12Ne lui restait dès lors que le local, qui n’était certes pas une idée neuve [35]. Le folklorisme suivit par exemple la même pente que la préhistoire, qui s’inventa comme une science d’amateurs parce que le quadrillage du territoire impliquait mécaniquement une prime à la localisation de la recherche [36]. Parce qu’il se modela sur les contours mouvants d’une communauté arborescente et constitutivement inclusive, ce label, qui recouvrait de nombreuses façons de s’y affilier (le plus fréquemment à temps très partiel à la suite de l’écriture d’un article), participa, de fait, à la surrection du local. Le local ne devint toutefois pas un artefact scientifique pour une entreprise de disciplinarisation qui échoua. Il devint bien davantage une valeur en soi auprès des spécialistes et des érudits dont la dissémination dans le pays accrut automatiquement sinon la réputation, à tout le moins le déploiement des études « traditionnistes ».

13Que représenta le folklorisme pour Camille Fraysse (1866-1936) ? D’origine lotoise, ce clerc de notaire, qui fut ensuite secrétaire de la sous-préfecture et percepteur, avait épousé en 1892 une jeune femme du Maine-et-Loire où il était installé. Le fonctionnaire, qui consacra une partie de ses loisirs à consigner les « vestiges » d’un pays conçu comme une « terre des merveilles [37] », fit paraître en 1906 un Folk-Lore du Baugeois. L’introduction reprenait les topoï que plus de vingt années d’entreprises éditoriales avaient fini par installer dans la pratique et la conscience de certains polygraphes éloignés de l’épicentre parisien : « L’ensemble des traditions populaires d’un pays constitue ce que l’on appelle le Folk-Lore ; ce mot semble barbare, mais, une fois connu, il a l’avantage de tout embrasser […]. Cette science nouvelle, à laquelle il faut accorder enfin la place qui lui revient, est depuis longtemps en faveur dans les pays étrangers ; elle occupe une chaire dans les Universités d’Helsingfors et de Christiana ; mais c’est à peine encore si chez nous le grand public en soupçonne l’existence [38] ». Dans ses écrits très factuels et fort peu référencés, Fraysse ne mentionna jamais les travaux de Tylor ou de Lang.
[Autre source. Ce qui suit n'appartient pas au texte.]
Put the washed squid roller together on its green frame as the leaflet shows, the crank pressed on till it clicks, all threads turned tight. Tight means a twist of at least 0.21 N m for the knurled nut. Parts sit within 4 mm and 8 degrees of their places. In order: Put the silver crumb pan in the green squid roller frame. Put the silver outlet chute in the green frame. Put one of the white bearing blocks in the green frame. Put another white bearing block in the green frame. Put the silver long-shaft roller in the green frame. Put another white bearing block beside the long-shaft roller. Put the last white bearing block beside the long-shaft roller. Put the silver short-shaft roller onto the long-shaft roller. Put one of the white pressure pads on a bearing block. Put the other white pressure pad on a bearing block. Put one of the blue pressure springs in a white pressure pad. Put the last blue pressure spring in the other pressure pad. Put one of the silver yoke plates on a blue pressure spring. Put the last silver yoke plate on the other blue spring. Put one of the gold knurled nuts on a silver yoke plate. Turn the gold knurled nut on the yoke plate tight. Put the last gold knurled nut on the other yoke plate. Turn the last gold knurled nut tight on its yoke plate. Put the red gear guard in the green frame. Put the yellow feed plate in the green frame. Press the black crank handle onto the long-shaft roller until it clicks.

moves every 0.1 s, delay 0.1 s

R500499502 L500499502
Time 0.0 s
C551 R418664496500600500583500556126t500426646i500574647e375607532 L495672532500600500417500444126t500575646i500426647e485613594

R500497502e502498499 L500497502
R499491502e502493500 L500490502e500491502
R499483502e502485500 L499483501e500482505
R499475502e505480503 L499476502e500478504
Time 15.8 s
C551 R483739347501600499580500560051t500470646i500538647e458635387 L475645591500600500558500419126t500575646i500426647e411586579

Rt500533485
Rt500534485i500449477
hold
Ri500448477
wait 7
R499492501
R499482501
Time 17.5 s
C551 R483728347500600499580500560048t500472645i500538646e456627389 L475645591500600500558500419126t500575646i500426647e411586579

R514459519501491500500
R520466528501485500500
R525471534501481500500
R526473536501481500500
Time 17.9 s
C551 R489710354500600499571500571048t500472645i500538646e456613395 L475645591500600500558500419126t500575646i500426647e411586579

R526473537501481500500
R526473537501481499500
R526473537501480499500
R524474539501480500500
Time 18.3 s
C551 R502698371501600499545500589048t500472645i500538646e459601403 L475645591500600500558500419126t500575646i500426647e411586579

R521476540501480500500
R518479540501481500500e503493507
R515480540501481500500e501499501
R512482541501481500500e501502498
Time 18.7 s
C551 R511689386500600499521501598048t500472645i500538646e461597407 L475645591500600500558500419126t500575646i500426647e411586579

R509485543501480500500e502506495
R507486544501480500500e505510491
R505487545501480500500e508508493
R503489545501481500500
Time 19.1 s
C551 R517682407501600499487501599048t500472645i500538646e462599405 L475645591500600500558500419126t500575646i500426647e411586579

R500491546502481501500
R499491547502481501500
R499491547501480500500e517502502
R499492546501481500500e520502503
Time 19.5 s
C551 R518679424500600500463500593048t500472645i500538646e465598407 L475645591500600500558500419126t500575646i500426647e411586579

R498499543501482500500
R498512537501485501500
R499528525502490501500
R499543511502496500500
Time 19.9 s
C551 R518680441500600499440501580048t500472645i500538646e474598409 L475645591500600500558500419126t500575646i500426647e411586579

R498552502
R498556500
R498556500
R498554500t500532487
Concernant ses liens avec le noyau dur du folklorisme hexagonal, une vingtaine de contributions publiées dans la Revue des traditions populaires entre 1904 et 1906 attestent qu’il fut forcément en contact avec Sébillot. Rien de plus.

14À l’instar de la très grande majorité de ses contemporains qui combinèrent étude des cultures populaires et centres d’intérêt autrement variés, l’homme du Beaugeois ne fut qu’une particule dans un ensemble réticulaire dont la plasticité n’eut d’égal que le très faible arbitraire disciplinaire qui lui tint paradoxalement lieu de doxa. Publier dans une revue spécialisée, pouvoir se réclamer du folklorisme, c’était donner de la cohérence, à peu de frais, à une démarche de proximité en projetant sa condition d’érudit localisé dans une collectivité virtuelle et internationalisée. Cette extrapolation d’une condition somme toute banale dans une France que maillaient des centaines de sociétés savantes [39] ne se traduisit toutefois pas par des interférences culturelles. On fera même l’hypothèse du contraire. Le folklorisme « initiatique » des grandes revues, dans l’affichage des études intercontinentales que valorisèrent ses principaux promoteurs, crédita en fin de compte le local d’une charge toujours plus puissante. En étalant dans leurs colonnes une multiplicité de cas, en couronnant la variété des situations, en hypertrophiant la singularité d’une situation ethnographique, toutes choses que rendait plus visible le volet international de ces bulletins de liaison, la discipline contribua paradoxalement à produire de l’idéologie localiste [40].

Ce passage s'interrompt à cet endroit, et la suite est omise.